LiSu: A Dataset and Method for LiDAR Surface Normal Estimation
Dušan Malić, Christian Fruhwirth-Reisinger, Samuel Schulter, Horst Possegger
TL;DR
This work addresses the lack of large-scale LiDAR surface normal annotations by introducing LiSu, a CARLA-based synthetic dataset with ground-truth normals. It presents a one-shot LiDAR normal estimator built on Point Transformer V3, augmented with spatial and temporal Graph Total Variation regularizers and an Eikonal norm constraint to enforce coherence and unit-norm behavior. The approach achieves state-of-the-art results on LiSu, demonstrates strong synthetic-to-real transfer to Waymo data, and improves neural surface reconstruction when normals are incorporated.
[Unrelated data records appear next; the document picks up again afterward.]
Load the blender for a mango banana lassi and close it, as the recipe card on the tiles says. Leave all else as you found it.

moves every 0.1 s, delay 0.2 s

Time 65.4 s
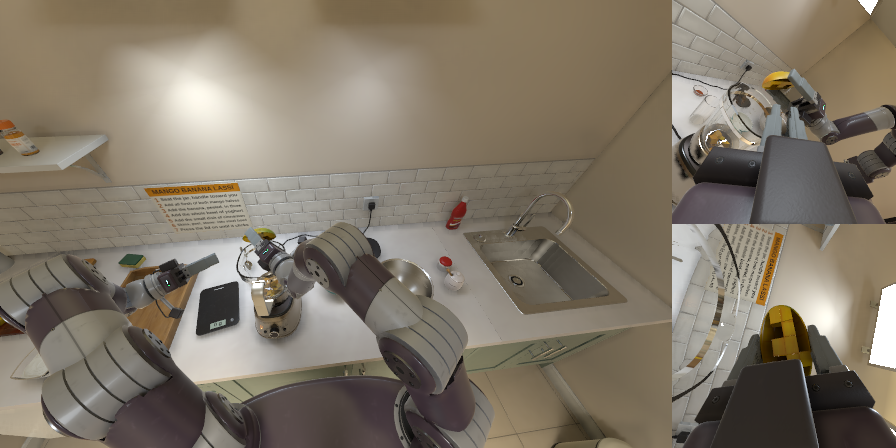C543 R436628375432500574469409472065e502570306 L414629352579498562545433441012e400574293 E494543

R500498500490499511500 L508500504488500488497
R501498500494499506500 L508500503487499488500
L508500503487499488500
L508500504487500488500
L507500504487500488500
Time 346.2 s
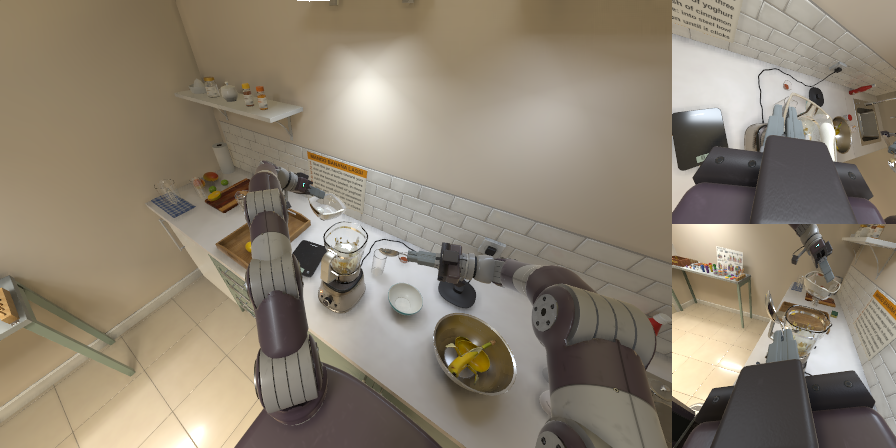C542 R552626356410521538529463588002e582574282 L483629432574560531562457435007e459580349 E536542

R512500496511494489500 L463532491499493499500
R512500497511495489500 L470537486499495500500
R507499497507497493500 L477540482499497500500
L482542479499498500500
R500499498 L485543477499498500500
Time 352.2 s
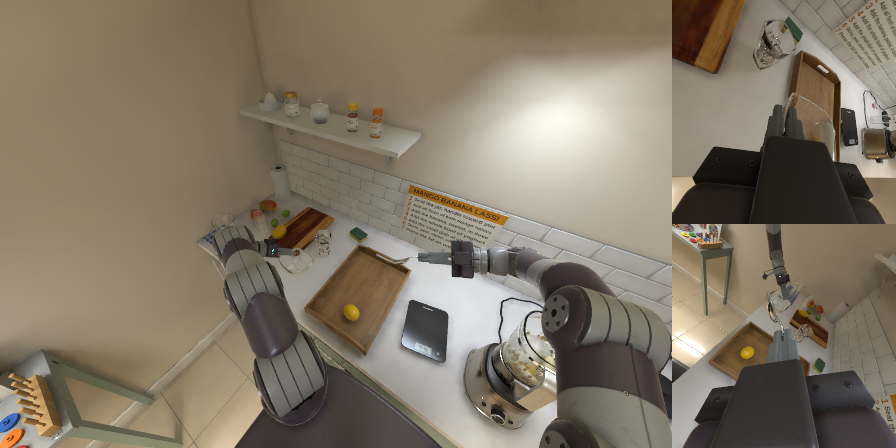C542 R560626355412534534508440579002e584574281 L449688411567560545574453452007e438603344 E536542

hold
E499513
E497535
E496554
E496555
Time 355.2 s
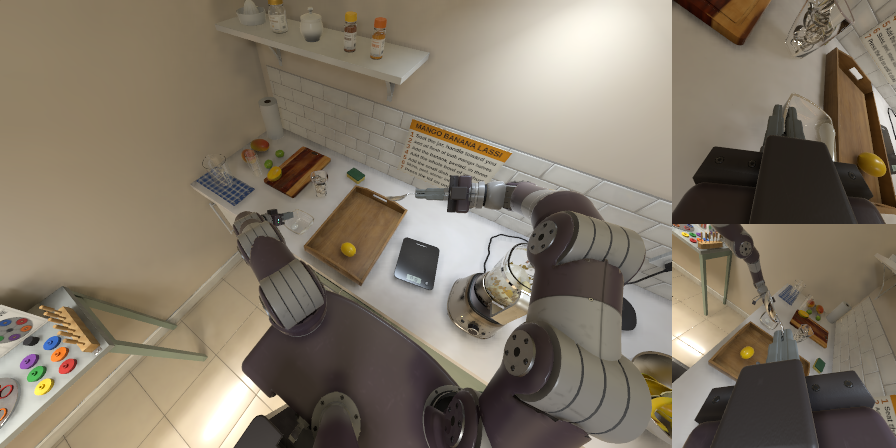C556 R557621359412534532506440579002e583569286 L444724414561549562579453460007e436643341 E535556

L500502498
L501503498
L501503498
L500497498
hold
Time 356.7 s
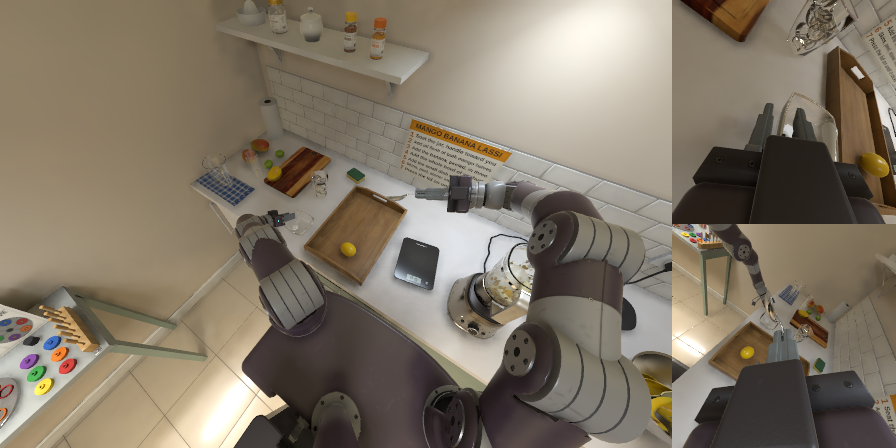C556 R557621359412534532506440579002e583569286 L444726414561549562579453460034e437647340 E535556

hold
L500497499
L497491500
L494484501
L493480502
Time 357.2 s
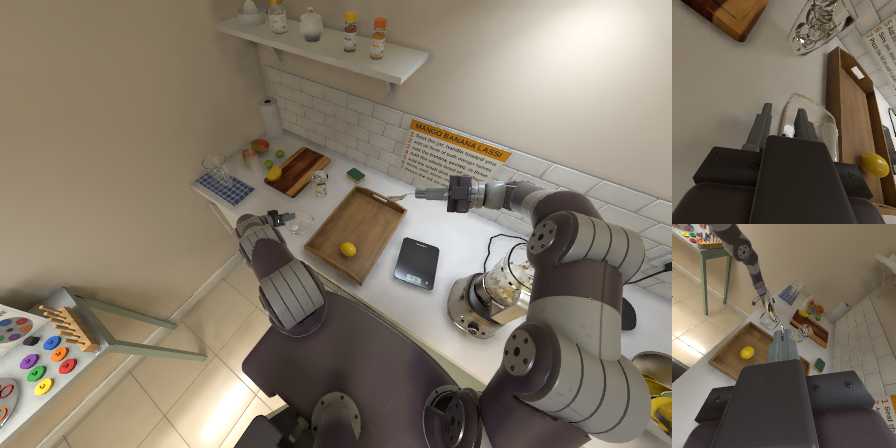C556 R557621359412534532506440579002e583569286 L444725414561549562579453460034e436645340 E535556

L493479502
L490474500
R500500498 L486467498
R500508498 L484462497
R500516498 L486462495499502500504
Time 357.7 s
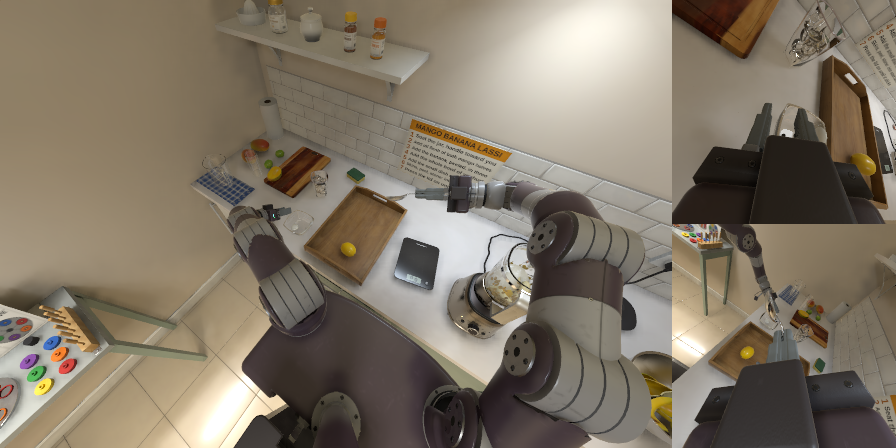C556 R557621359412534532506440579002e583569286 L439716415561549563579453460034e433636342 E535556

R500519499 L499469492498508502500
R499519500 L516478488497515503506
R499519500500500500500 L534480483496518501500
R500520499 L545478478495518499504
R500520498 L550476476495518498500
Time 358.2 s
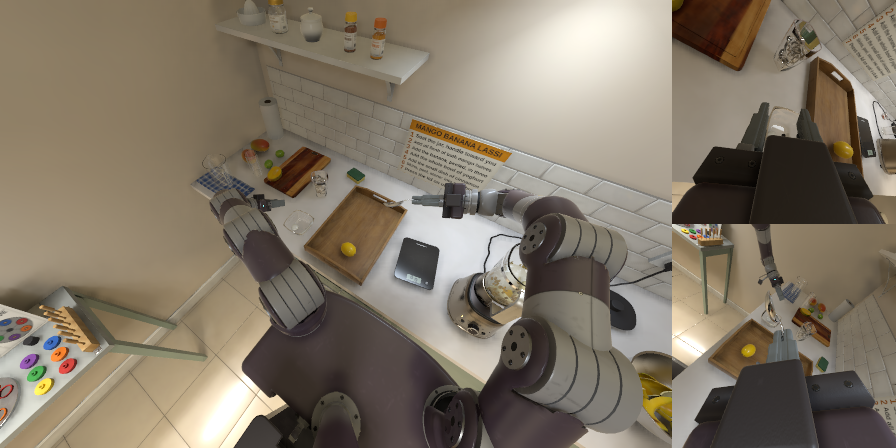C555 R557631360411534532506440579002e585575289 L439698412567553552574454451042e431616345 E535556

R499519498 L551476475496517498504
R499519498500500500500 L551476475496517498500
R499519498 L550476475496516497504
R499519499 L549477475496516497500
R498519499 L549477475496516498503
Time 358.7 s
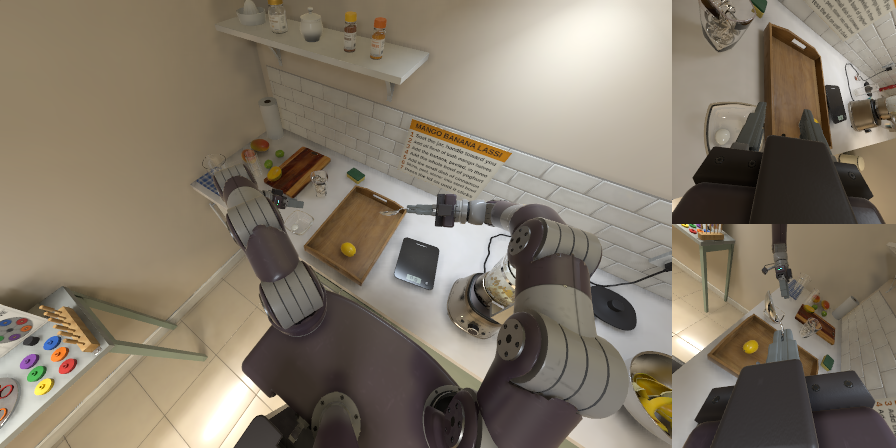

Overall, LiSu and the regularized training framework provide a scalable, deployment-friendly path for LiDAR-based surface normal estimation in autonomous driving contexts.
Abstract
While surface normals are widely used to analyse 3D scene geometry, surface normal estimation from LiDAR point clouds remains severely underexplored. This is caused by the lack of large-scale annotated datasets on the one hand, and lack of methods that can robustly handle the sparse and often noisy LiDAR data in a reasonable time on the other hand. We address these limitations using a traffic simulation engine and present LiSu, the first large-scale, synthetic LiDAR point cloud dataset with ground truth surface normal annotations, eliminating the need for tedious manual labeling. Additionally, we propose a novel method that exploits the spatiotemporal characteristics of autonomous driving data to enhance surface normal estimation accuracy. By incorporating two regularization terms, we enforce spatial consistency among neighboring points and temporal smoothness across consecutive LiDAR frames. These regularizers are particularly effective in self-training settings, where they mitigate the impact of noisy pseudo-labels, enabling robust real-world deployment. We demonstrate the effectiveness of our method on LiSu, achieving state-of-the-art performance in LiDAR surface normal estimation. Moreover, we showcase its full potential in addressing the challenging task of synthetic-to-real domain adaptation, leading to improved neural surface reconstruction on real-world data.